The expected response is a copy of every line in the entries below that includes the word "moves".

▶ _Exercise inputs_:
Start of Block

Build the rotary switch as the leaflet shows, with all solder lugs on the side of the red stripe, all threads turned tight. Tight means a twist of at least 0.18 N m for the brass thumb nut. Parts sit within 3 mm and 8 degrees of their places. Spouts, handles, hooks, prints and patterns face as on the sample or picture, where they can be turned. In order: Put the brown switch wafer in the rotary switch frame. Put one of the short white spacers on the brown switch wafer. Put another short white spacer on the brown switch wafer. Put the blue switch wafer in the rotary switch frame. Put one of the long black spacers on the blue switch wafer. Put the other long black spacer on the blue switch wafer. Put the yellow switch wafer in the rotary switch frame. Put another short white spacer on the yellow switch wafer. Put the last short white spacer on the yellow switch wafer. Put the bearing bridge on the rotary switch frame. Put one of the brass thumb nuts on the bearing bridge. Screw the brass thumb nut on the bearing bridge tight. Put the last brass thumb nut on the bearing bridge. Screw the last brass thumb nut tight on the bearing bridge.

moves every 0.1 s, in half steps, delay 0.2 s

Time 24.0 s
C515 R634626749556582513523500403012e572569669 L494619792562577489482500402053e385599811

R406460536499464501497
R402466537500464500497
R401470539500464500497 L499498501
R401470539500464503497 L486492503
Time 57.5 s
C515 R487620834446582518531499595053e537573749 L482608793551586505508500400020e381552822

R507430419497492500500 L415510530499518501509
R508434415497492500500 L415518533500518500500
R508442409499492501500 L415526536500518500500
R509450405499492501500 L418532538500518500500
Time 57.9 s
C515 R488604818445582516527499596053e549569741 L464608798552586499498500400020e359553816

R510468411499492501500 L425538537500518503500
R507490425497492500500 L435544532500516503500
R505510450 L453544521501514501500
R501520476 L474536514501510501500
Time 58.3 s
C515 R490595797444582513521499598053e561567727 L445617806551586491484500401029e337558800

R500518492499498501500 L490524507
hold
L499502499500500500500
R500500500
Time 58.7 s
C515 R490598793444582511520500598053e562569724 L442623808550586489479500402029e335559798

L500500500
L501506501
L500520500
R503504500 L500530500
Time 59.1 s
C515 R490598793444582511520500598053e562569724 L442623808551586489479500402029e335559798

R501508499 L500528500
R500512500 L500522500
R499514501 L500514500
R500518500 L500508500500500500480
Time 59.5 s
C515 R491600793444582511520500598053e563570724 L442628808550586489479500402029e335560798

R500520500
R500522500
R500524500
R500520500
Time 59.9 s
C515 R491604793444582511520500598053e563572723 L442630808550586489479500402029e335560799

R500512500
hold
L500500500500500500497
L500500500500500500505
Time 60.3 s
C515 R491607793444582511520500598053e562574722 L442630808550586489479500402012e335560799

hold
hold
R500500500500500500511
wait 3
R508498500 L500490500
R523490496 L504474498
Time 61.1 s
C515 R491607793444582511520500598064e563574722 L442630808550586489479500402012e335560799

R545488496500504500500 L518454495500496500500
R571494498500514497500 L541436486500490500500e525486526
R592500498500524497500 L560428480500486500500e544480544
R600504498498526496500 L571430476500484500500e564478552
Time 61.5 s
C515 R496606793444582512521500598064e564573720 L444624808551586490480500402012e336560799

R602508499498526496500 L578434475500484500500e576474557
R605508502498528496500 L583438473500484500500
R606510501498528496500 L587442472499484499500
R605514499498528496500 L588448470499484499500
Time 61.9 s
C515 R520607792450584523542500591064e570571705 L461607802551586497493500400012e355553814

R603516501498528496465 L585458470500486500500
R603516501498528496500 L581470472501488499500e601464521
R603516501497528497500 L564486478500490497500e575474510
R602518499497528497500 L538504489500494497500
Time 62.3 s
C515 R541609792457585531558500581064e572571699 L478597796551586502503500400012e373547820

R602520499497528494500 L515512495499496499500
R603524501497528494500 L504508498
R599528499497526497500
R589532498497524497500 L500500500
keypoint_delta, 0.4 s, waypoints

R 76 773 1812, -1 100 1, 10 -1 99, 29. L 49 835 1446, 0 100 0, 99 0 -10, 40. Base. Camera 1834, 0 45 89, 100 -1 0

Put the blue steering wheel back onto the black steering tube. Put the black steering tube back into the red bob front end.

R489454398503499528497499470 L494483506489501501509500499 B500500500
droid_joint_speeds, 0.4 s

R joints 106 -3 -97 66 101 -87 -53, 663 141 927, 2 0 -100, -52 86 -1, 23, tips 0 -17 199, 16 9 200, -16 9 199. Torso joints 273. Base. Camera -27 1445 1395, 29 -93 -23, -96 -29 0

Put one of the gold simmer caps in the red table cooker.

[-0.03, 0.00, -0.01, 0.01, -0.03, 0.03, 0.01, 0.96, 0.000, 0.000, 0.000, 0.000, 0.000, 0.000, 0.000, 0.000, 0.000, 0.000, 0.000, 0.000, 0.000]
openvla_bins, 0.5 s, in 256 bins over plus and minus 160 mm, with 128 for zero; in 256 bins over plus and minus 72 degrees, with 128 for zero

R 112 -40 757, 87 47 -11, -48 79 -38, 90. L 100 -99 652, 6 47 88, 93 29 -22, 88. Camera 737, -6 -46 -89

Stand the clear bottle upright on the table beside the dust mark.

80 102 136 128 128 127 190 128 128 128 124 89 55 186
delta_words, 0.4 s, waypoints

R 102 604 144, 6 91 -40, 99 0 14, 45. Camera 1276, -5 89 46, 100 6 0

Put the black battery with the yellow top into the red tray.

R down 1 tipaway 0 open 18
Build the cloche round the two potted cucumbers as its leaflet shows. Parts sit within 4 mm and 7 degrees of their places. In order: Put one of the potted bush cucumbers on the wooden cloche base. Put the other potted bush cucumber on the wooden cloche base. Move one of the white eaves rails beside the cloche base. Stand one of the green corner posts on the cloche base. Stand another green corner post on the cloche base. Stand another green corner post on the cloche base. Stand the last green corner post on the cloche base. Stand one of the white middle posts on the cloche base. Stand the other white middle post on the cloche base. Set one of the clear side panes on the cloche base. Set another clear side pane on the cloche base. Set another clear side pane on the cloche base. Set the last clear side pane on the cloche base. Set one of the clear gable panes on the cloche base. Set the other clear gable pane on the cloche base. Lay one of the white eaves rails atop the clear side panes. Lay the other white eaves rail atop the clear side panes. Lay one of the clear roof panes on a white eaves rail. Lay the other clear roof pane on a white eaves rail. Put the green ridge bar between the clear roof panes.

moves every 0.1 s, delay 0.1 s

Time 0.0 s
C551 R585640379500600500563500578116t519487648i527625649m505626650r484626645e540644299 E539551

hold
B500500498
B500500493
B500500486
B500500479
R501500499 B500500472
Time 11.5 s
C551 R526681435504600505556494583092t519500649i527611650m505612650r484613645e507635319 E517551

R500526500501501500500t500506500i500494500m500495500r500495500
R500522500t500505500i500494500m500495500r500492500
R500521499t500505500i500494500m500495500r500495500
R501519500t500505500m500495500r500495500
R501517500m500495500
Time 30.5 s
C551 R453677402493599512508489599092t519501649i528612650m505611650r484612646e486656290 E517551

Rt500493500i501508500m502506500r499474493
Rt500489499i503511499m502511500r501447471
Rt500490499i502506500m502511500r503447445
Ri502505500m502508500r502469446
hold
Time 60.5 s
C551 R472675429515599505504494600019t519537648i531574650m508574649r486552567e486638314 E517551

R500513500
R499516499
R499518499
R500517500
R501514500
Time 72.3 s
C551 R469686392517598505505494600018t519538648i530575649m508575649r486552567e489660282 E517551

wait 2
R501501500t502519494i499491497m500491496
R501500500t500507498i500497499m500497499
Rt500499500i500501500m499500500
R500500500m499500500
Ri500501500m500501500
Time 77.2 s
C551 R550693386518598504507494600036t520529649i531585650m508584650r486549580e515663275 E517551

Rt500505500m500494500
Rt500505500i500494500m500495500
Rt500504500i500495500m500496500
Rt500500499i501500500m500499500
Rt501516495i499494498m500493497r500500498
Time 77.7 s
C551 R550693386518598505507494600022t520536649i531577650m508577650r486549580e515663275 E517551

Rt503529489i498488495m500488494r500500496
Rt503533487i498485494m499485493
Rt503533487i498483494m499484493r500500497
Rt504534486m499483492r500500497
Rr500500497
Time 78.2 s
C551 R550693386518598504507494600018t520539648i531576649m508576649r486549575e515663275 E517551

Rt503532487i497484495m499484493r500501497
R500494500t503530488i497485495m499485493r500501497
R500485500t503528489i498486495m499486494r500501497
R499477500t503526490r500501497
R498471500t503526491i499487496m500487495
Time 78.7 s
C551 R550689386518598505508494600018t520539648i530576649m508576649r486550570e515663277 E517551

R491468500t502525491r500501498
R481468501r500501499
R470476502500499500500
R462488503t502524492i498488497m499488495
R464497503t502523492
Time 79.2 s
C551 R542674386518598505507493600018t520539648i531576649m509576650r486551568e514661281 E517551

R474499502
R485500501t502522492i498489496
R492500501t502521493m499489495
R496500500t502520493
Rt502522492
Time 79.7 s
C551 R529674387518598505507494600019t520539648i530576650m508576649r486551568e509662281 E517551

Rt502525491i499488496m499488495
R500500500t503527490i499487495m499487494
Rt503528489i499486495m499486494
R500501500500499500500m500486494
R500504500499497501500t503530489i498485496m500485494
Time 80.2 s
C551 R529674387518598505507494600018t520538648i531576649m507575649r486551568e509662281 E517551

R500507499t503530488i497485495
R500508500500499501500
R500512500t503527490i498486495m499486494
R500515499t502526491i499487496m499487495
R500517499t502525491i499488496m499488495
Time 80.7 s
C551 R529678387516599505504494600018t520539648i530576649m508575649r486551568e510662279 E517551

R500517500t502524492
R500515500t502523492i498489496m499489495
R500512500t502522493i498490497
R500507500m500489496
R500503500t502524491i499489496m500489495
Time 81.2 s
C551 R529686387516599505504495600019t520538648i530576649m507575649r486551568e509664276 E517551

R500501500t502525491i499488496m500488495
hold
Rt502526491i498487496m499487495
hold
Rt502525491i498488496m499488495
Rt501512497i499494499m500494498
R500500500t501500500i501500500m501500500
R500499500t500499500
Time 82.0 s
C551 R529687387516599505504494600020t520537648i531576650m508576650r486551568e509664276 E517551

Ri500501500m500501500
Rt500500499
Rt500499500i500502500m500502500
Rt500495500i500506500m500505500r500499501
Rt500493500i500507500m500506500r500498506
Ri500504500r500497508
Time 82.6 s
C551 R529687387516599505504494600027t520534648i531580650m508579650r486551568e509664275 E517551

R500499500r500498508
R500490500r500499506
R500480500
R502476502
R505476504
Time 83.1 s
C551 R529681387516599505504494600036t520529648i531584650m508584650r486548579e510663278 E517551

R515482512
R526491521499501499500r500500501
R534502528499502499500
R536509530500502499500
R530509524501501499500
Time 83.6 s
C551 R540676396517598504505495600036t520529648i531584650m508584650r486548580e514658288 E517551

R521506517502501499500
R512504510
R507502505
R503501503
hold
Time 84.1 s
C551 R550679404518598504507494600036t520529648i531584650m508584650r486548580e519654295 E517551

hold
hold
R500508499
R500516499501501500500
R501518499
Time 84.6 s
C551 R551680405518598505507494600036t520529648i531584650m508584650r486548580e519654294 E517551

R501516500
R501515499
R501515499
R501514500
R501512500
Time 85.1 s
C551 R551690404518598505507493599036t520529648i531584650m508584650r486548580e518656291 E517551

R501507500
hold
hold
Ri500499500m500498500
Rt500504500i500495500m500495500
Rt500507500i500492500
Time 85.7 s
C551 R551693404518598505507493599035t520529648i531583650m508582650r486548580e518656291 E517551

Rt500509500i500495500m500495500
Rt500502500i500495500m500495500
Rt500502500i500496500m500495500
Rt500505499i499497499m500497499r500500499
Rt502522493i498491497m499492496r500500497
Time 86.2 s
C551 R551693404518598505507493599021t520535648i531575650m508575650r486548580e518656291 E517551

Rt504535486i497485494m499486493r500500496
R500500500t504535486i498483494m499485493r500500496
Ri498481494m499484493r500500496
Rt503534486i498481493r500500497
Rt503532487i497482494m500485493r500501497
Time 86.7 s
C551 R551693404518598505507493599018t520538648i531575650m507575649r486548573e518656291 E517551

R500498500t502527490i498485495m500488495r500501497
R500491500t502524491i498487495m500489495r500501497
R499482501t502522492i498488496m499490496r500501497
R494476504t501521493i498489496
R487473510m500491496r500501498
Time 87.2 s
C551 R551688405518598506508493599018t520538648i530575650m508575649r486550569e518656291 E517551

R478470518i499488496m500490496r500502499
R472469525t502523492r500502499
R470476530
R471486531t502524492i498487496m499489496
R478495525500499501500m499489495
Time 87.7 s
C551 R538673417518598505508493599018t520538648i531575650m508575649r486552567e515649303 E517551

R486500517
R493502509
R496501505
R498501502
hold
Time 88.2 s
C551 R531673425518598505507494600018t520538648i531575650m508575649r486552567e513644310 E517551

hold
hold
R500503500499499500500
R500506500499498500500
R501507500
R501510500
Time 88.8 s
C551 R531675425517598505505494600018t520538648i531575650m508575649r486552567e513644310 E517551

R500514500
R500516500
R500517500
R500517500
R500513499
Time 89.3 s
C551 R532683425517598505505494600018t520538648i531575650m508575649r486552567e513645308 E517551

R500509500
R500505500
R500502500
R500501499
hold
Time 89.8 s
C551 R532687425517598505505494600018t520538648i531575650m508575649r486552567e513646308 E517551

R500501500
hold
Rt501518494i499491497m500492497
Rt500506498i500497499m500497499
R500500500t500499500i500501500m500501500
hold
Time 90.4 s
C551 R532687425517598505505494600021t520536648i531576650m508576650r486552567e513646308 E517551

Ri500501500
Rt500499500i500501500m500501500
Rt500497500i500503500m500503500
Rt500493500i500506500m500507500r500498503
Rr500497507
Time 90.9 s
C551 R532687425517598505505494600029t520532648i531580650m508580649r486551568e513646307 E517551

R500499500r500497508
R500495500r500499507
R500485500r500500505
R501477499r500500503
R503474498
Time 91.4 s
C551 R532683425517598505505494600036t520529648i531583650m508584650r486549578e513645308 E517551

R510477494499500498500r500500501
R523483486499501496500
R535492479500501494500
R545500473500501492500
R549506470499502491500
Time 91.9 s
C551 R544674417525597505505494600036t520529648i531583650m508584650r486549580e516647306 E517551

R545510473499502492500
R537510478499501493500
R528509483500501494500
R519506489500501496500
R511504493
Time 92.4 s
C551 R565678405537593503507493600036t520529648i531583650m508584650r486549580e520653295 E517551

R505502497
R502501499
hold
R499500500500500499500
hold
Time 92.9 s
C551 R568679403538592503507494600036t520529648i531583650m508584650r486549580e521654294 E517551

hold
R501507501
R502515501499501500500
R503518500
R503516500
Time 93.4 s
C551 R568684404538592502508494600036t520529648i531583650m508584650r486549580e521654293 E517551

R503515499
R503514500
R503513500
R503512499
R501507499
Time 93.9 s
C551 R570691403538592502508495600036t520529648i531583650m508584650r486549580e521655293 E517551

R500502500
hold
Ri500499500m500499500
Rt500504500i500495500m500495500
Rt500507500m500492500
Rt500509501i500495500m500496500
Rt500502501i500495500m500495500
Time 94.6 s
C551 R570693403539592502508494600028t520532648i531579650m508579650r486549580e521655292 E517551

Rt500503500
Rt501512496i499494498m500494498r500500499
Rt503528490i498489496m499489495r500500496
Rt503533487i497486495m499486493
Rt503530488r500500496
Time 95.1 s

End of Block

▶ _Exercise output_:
moves every 0.1 s, in half steps, delay 0.2 s
moves every 0.1 s, delay 0.1 s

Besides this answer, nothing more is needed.